That was four days ago, and since then, all day long, the deliberate, unworried oxen had wallowed belly deep through the melting snow, only approximately responsive to excited shouts of "jee" and "haw," dragging on the rough low sledges the hogsheads into which the men emptied the buckets of sap from the trees. Night and day the great brick furnace that ran full length down the middle of the sugar house had roared. Jimmie and Augusta had kept open fire in the front of it during the bitterest of the winter, and Jimmie had many times complained that his back was broken carrying wood for it. But where he had carried armfuls, the furnace now demanded cords. It raced and danced and panted in a furious race with the running sap, for the sap must be boiled down to syrup almost as fast as it ran.
Already they had seen the dark, thick syrup poured into the cans and sealed. And having eaten of it, Jimmie and Augusta, used to the article that is sold in bottles in our cities as pure maple syrup, wondered what must become of this kind which they had now tasted. For certainly nobody that they had ever known had been rich enough to buy any of it.
But they had seen what they were told were the best batches of the syrup put aside for the "sugaring off." The term meant nothing to either of them, for they had never heard of it before. But the constant reference to it and the careful timing of everything that went on in the camp with a sole regard for this event soon made them look towards it as eagerly as if they had been a sugar hungry boy and girl in the camp waiting for nothing but the great day.
Today McQuade had come for the event. And with him had come Fan McQuade, his wife. She was a tall, slender woman, unmistakably a daughter of women who a hundred years ago and more trailed from Vermont over into our North Country. There was strength and unspent beauty in her face, and in spite of the argument of her three mighty sons she seemed entirely too young to be a mate for John McQuade. Her face was grave and there was a thrifty tidiness about her person and her speech that made you wonder how she had ever come to marry a man like McQuade.

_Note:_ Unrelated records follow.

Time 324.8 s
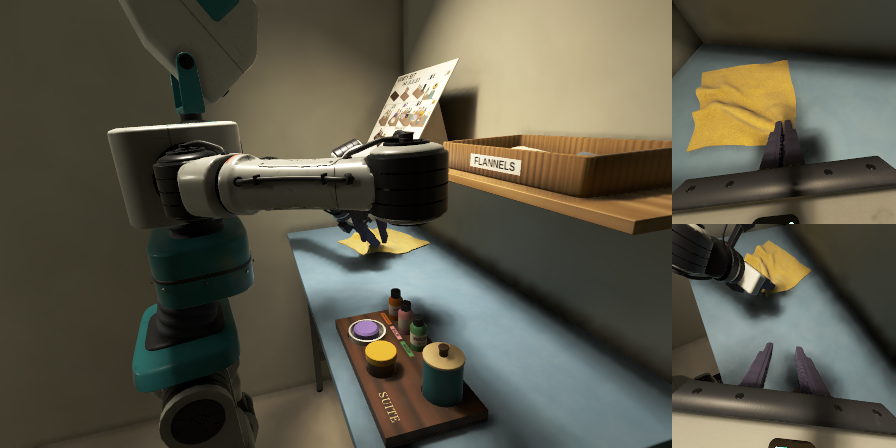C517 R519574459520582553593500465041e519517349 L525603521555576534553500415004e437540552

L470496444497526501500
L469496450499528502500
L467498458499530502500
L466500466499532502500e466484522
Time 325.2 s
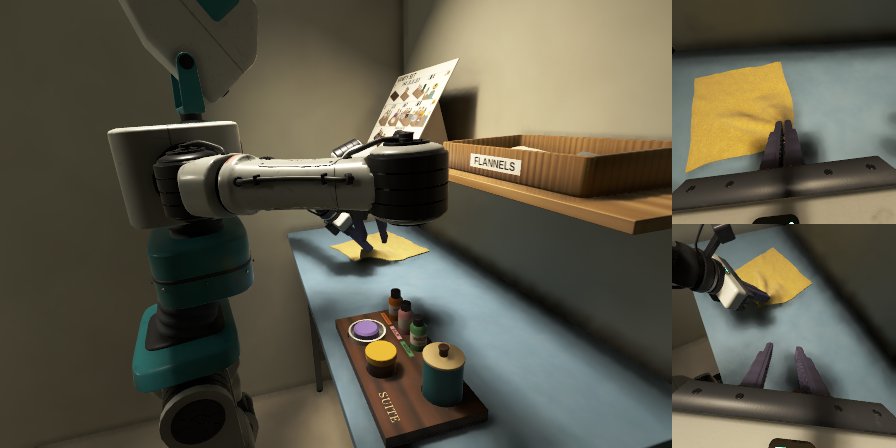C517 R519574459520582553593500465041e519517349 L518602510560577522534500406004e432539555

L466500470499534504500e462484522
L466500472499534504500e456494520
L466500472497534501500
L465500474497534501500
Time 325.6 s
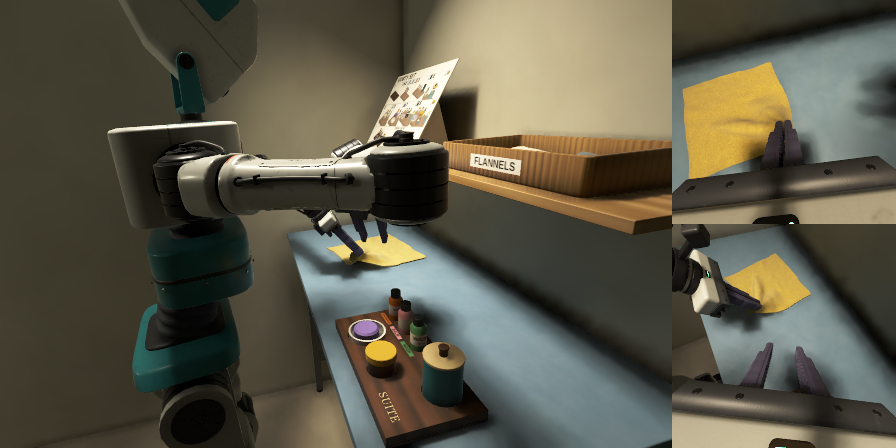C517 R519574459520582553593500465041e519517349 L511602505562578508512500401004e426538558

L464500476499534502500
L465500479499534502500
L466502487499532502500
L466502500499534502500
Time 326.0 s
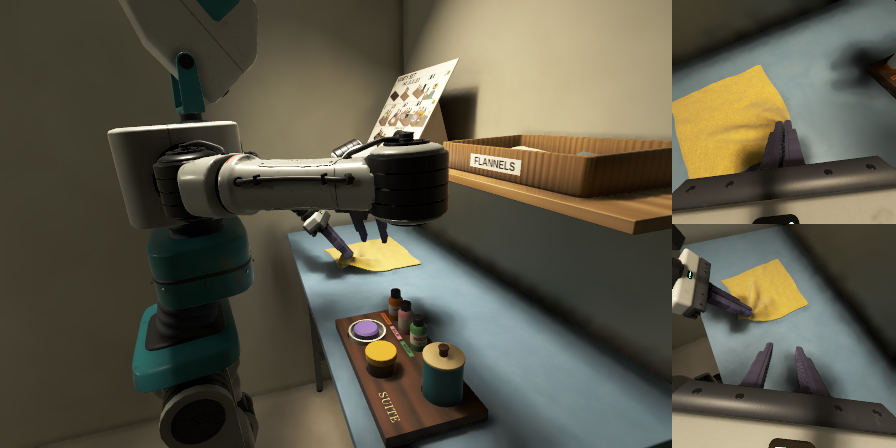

Of course, twenty years after the fact, you have the same wonder as to why almost any woman married her particular man. And most of them will tell you, in what they think are moments of truth telling, that they quarreled with the right man, and just took this one for spite. All of which is probably just as true—and no more so—as it is true that distant fields are greener than the ones we are treading now.
But Augusta did wonder, on sight, how this grave faced woman had given herself to the happy-go-lucky young greenhorn that John McQuade probably had been twenty-five years ago. She wondered, until she heard Fan McQuade laugh. It was a surprised, and surprising, burst of pure merriment, beginning with a startled chuckle and ringing out into a clear peal of sheer joy in fun. Then Augusta understood it all. This girl of a sober race was not herself a fun maker, but she loved to be made laugh. McQuade had made her laugh. And he had then blarneyed his way into her heart, past religious and racial and temperamental differences and barriers that would have stopped a thoughtful man.
However, Augusta reflected, it must have been well with them, for McQuade was still able to make his Fan laugh. She laughed now as she overheard the unfolding of McQuade's tale to Jimmie.
"The Divil was lookin' for a man by the name of Barney McGonigle," McQuade stated gravely, while Wardwell listened with the professional interest and envy of a brother artist.
"Now, this man McGonigle, as I understand it, was a man with a weakness. 'Twas known that he tasted spirits. He had been drunk for two weeks. At the latter end of that time, as luck would have it, he was a little bit wide of his bearings. He wandered into an Orange Lodge.
"The stairway going up to the Lodge room was guarded with a drawn sword, of course. But McGonigle came down. He'd been resting on the roof of the place.